Terkait dengan hal itu, dia mengimbau warga pesisir selatan Kabupaten Cilacap untuk selalu waspada dan siaga untuk mengantisipasi dampak dari pasang maksimum air laut yang berbarengan dengan fenomena supermoon.

"Apalagi hingga saat sekarang gelombang tinggi masih berpotensi di wilayah perairan selatan Cilacap hingga Yogyakarta dan Samudra Hindia. Dalam hal ini, tinggi gelombang maksimum dapat mencapai empat meter," katanya pada Antaranews (18/1).

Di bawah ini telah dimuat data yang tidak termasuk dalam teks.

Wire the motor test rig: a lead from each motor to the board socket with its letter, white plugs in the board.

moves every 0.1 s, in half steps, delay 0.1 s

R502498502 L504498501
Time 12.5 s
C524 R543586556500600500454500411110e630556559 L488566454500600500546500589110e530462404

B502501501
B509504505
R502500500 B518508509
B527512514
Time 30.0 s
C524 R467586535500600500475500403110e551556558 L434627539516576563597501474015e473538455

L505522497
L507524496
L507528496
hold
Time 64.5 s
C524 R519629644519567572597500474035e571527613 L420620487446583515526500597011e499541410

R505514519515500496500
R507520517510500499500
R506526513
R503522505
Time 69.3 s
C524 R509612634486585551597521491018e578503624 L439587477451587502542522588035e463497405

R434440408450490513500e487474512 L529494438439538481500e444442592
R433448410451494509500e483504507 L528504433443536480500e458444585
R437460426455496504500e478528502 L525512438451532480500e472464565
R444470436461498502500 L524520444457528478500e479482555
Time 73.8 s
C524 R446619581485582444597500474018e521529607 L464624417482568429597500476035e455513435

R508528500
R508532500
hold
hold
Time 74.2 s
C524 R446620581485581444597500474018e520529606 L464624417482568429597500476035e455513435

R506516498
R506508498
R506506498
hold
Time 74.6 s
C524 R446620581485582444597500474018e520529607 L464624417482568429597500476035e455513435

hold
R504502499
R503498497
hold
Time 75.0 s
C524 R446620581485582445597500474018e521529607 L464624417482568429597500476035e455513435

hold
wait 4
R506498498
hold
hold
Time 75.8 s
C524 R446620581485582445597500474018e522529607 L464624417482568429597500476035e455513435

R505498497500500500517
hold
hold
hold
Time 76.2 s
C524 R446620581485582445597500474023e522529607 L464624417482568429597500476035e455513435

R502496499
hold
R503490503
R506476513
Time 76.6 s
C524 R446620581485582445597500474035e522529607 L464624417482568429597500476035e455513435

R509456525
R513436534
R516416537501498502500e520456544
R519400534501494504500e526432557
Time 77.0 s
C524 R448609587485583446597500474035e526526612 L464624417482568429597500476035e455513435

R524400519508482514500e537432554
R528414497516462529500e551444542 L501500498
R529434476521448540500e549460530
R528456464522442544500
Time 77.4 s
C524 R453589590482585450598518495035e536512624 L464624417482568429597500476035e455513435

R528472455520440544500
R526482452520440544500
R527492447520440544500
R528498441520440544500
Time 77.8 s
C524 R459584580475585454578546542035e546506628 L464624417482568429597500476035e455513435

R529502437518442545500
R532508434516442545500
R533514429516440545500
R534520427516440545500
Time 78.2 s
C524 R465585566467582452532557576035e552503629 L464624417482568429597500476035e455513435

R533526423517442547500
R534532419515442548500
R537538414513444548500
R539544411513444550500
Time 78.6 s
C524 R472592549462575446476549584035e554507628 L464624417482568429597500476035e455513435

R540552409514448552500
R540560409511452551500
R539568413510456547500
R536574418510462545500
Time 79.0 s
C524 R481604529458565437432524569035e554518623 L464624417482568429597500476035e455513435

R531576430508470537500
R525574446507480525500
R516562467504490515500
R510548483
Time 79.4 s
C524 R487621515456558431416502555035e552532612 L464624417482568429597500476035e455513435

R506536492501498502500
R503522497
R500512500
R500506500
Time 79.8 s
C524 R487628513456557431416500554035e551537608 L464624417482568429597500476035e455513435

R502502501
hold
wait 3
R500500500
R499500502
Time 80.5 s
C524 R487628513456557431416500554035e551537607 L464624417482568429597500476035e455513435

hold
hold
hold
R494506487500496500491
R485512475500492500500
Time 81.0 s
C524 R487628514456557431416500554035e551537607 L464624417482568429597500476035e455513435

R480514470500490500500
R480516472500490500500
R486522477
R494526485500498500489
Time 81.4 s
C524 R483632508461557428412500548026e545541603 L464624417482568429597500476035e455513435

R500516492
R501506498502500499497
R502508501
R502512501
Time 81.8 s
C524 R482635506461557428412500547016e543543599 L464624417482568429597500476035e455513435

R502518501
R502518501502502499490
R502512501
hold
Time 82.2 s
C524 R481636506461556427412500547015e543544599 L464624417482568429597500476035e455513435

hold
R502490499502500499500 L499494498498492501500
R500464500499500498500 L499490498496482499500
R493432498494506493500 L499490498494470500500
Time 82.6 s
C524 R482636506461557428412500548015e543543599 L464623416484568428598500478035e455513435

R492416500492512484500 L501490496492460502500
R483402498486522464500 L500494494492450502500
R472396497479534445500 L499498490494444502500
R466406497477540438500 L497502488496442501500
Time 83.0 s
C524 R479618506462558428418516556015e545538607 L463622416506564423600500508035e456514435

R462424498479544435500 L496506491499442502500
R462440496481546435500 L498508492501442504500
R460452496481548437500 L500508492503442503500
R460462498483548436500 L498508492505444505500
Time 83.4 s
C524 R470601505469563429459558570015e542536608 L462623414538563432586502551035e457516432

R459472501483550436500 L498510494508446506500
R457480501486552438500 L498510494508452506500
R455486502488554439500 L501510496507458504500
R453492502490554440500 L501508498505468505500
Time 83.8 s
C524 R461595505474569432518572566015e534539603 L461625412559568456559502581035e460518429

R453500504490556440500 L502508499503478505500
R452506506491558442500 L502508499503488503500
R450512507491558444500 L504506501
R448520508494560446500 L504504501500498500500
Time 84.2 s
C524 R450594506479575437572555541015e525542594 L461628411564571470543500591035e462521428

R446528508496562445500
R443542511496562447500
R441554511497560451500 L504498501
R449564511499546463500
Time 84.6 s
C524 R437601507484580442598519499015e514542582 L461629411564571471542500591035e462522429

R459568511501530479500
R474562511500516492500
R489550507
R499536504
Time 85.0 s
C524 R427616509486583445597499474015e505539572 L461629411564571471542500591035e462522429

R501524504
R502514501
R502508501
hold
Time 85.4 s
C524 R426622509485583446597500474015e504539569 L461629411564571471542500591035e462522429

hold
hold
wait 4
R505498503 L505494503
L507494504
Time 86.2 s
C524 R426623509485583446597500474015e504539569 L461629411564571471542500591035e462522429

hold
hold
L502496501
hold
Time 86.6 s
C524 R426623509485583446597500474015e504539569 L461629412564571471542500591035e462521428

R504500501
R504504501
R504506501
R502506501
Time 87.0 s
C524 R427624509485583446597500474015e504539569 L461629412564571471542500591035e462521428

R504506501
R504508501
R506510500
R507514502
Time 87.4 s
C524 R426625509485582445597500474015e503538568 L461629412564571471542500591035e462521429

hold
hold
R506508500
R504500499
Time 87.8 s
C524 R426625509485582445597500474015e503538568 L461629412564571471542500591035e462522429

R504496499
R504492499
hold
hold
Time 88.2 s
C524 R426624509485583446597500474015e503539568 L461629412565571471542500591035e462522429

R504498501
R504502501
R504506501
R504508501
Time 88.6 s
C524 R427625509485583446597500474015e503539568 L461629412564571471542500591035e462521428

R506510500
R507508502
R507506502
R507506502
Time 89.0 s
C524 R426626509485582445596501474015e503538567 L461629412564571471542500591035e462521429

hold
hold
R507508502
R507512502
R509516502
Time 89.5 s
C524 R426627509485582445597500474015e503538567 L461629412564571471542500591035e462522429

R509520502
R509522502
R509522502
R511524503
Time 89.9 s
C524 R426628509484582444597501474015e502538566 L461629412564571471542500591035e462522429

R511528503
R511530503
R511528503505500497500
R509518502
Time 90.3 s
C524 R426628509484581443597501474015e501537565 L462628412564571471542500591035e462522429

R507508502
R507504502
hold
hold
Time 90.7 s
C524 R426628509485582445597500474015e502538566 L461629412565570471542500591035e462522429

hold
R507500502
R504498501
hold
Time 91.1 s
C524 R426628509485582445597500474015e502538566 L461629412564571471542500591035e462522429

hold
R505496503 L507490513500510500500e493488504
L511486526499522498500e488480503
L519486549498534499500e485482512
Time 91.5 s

Rendi mengatakan pasang maksimum air laut pada 19 Januari diperkirakan tingginya mencapai 1,9 meter pada pukul 19.00 WIB, tanggal 20 Januari hingga dua meter pada pukul 20.00 WIB, dan tanggal 24 Januari mencapai dua meter pada pukul 22.00-23.00 WIB, dan seterusnya berangsur turun.

"Jadi dengan adanya pasang maksimum yang dipengaruhi fenomena supermoon, ketinggian gelombang berpotensi lebih tinggi dari normalnya karena gelombang tinggi masih berpeluang terjadi. Dengan demikian, warga di pesisir selatan Cilacap diimbau untuk terus waspada," jelas Rendi.

BMKG juga mengimbau masyarakat yang sedang menikmati keindahan pantai agar awas terhadap bahaya rip current, arus kuat yang bergerak ke arah tengah laut/samudra menjauh dari pantai, sehingga dapat menyapu perenang terkuat sekalipun.

Rip/back current terjadi karena adanya pertemuan ombak yang sejajar dengan garis pantai sehingga menyebabkan munculnya arus balik dengan kecepatan tinggi hingga lebih 2 meter per detik, tergantung kondisi gelombang, pasang surut, dan bentuk pantai.

Selain itu, masyarakat diminta untuk selalu memantau perkembangan cuaca melalui situs resmi BMKG atau situs maritim BMKG, media sosial BMKG, dan aplikasi BMKG yang dapat diunduh di Apple Store atau Google Play Store, atau dapat langsung menghubungi kantor BMKG terdekat.